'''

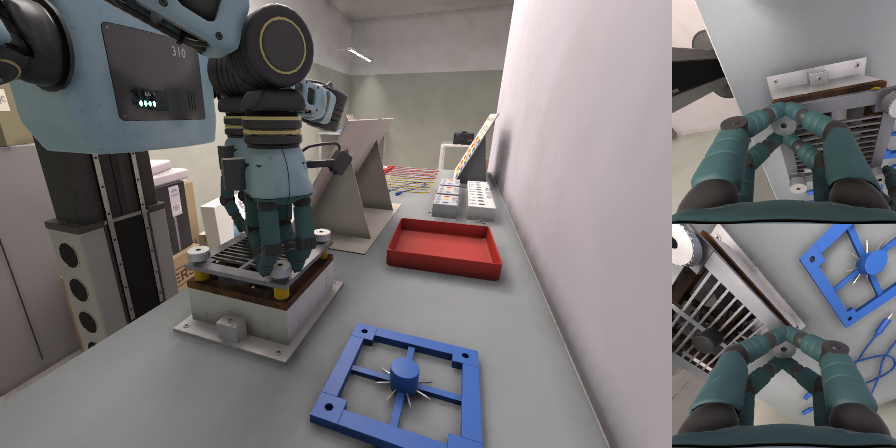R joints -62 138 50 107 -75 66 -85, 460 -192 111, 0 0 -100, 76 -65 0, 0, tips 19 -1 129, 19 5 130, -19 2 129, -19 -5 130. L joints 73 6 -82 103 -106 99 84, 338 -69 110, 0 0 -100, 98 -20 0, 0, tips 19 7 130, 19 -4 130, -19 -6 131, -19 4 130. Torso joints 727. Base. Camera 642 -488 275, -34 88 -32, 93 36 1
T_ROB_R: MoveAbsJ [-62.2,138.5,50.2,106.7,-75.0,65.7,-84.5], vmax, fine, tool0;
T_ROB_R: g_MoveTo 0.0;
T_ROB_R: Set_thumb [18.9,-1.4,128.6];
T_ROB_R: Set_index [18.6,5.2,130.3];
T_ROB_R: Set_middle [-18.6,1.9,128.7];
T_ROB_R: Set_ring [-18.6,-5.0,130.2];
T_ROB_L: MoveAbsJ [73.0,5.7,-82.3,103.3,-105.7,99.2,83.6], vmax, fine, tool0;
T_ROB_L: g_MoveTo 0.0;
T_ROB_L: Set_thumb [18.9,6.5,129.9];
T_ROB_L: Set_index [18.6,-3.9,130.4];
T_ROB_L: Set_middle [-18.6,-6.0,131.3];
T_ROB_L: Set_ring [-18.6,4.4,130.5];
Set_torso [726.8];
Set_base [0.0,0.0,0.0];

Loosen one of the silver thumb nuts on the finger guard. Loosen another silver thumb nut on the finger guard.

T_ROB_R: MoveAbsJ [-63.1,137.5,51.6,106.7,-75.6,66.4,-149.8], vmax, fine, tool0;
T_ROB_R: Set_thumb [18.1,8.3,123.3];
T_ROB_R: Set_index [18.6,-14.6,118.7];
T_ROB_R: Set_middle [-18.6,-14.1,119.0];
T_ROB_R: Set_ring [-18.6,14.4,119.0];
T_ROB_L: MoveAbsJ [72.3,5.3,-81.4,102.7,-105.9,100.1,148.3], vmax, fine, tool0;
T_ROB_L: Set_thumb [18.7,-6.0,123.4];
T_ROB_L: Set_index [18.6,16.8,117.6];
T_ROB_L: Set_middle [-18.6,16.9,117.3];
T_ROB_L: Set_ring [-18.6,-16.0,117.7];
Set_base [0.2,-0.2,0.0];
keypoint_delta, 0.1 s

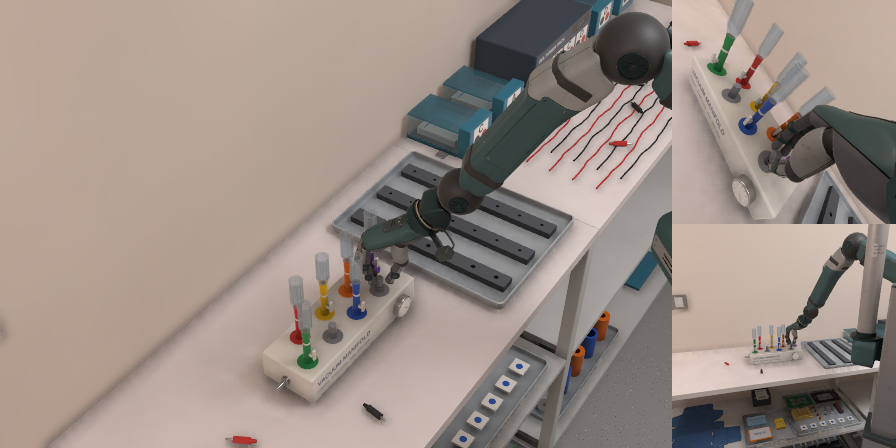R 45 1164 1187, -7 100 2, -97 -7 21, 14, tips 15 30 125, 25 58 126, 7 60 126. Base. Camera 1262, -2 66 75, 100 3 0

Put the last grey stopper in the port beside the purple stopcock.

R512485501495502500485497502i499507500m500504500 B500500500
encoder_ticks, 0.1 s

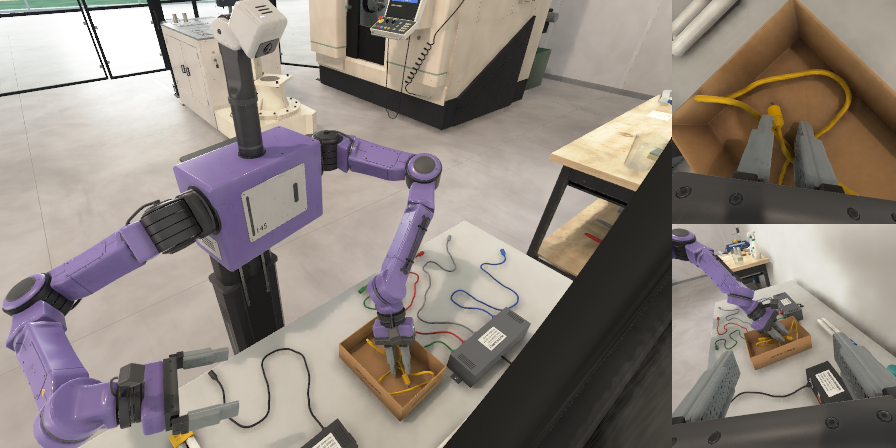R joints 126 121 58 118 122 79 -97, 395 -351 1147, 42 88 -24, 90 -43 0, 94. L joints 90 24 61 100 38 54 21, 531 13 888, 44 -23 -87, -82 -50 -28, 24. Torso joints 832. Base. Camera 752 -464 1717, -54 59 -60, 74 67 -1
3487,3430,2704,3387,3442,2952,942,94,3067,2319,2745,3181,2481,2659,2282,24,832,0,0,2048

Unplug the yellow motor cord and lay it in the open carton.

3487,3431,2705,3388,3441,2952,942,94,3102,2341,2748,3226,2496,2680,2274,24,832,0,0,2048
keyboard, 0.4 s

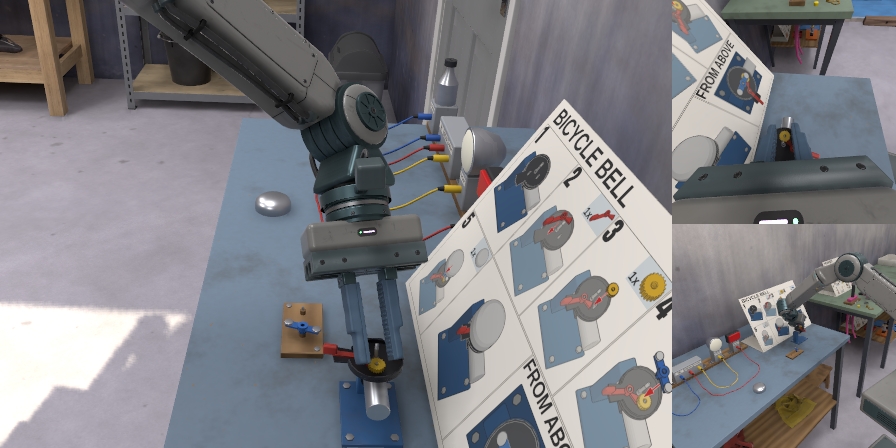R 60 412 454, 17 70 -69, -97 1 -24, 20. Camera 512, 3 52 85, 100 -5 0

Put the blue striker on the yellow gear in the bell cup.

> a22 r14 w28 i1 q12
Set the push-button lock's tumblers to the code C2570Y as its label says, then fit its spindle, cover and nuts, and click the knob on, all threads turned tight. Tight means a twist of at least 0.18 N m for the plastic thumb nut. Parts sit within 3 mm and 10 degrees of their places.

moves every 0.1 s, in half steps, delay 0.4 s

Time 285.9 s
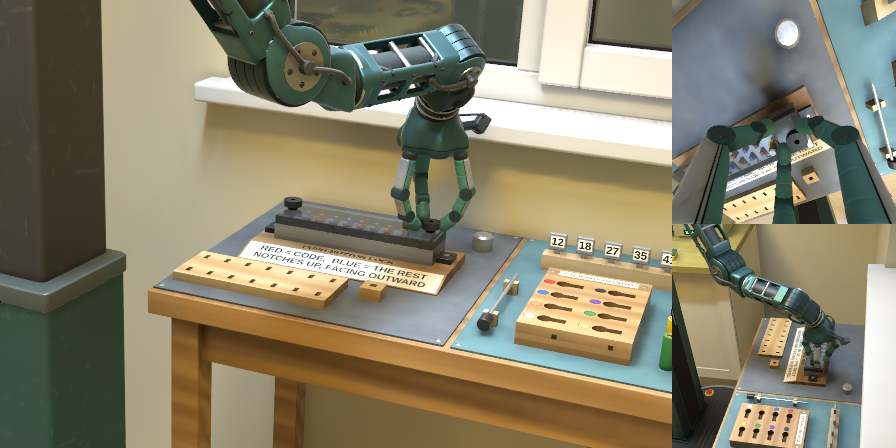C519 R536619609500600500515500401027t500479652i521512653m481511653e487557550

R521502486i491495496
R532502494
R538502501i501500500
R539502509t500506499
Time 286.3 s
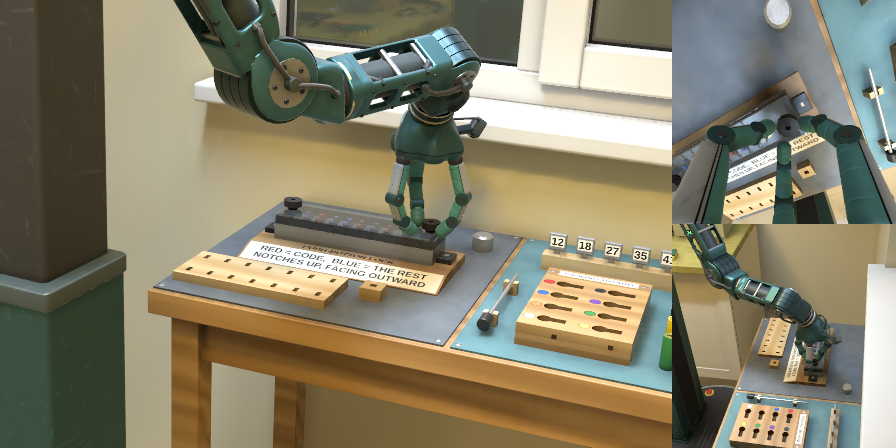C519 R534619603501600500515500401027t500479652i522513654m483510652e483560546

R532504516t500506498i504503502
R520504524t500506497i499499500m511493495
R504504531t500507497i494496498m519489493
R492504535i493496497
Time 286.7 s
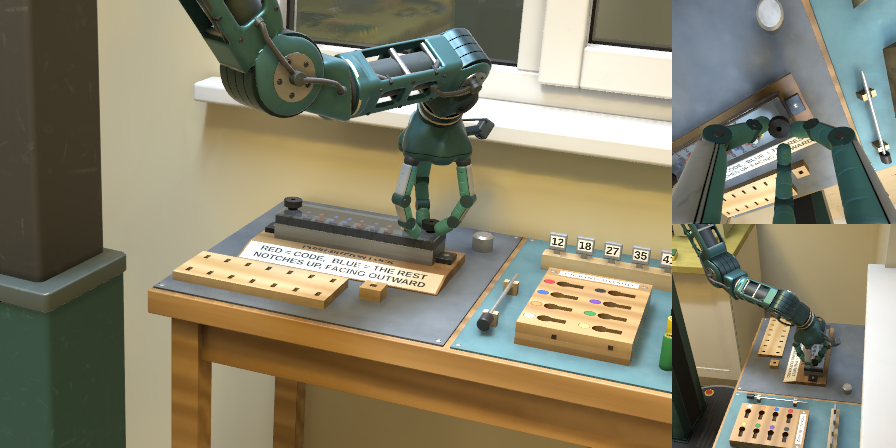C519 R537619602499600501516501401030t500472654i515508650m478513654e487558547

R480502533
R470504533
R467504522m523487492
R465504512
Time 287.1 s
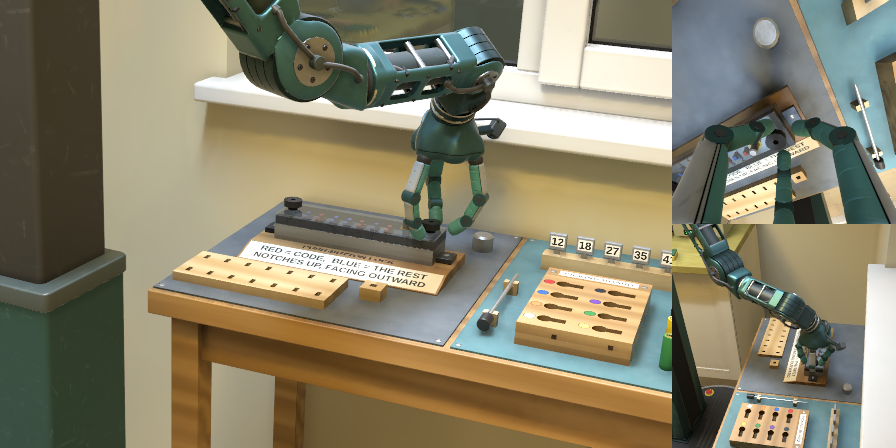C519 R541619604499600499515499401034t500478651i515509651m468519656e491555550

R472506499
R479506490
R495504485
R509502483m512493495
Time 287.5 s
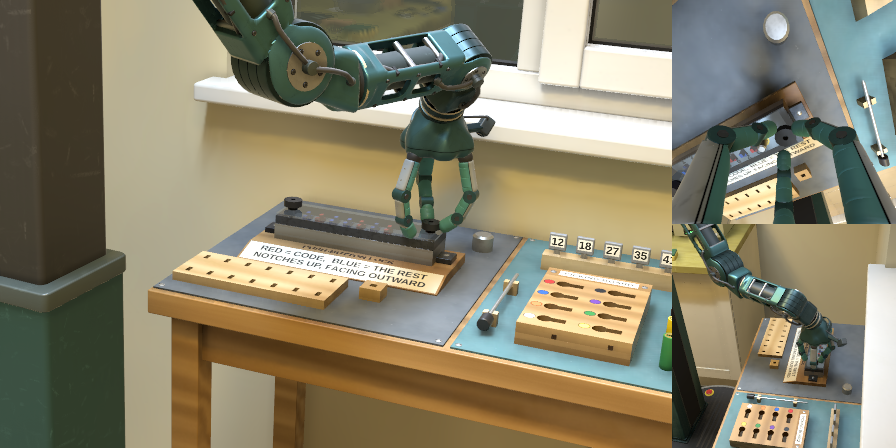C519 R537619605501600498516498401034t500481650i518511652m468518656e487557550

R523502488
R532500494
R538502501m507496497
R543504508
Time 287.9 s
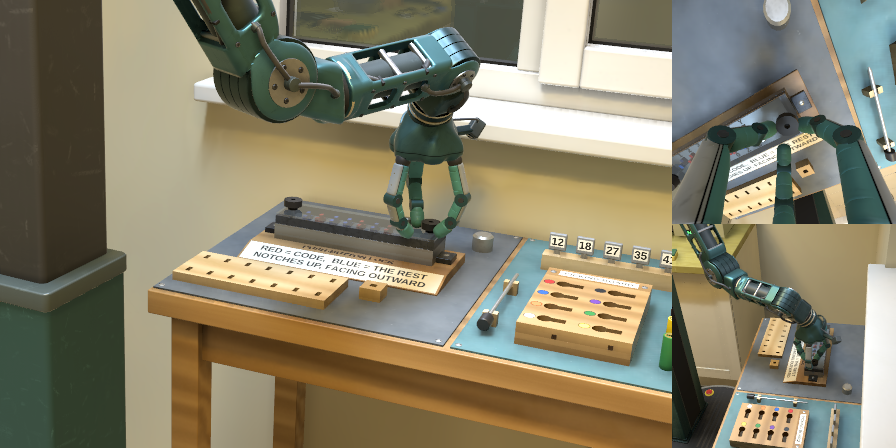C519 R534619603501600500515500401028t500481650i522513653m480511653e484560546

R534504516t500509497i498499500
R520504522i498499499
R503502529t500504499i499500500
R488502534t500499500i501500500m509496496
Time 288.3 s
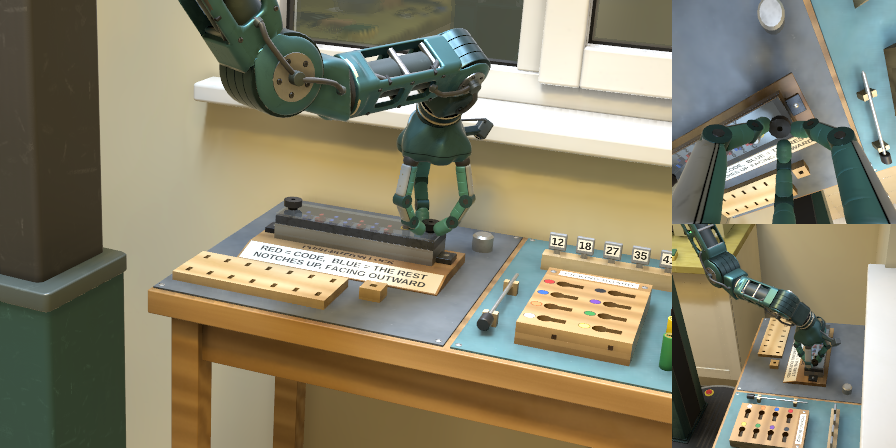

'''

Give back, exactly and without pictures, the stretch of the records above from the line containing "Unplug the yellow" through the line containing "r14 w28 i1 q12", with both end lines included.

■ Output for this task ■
Unplug the yellow motor cord and lay it in the open carton.

3487,3431,2705,3388,3441,2952,942,94,3102,2341,2748,3226,2496,2680,2274,24,832,0,0,2048
keyboard, 0.4 s

R 60 412 454, 17 70 -69, -97 1 -24, 20. Camera 512, 3 52 85, 100 -5 0

Put the blue striker on the yellow gear in the bell cup.

> a22 r14 w28 i1 q12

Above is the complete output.